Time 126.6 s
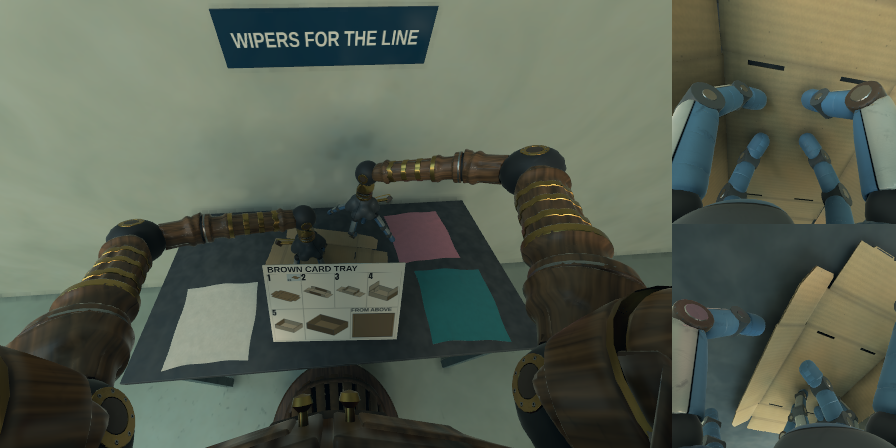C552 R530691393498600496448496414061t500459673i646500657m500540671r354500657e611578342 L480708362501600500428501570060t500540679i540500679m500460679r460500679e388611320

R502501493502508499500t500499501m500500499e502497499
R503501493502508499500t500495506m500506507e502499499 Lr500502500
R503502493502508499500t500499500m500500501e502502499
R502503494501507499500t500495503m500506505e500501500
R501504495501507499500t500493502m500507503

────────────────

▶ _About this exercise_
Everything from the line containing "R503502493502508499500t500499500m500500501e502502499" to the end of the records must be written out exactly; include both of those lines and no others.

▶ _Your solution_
R503502493502508499500t500499500m500500501e502502499
R502503494501507499500t500495503m500506505e500501500
R501504495501507499500t500493502m500507503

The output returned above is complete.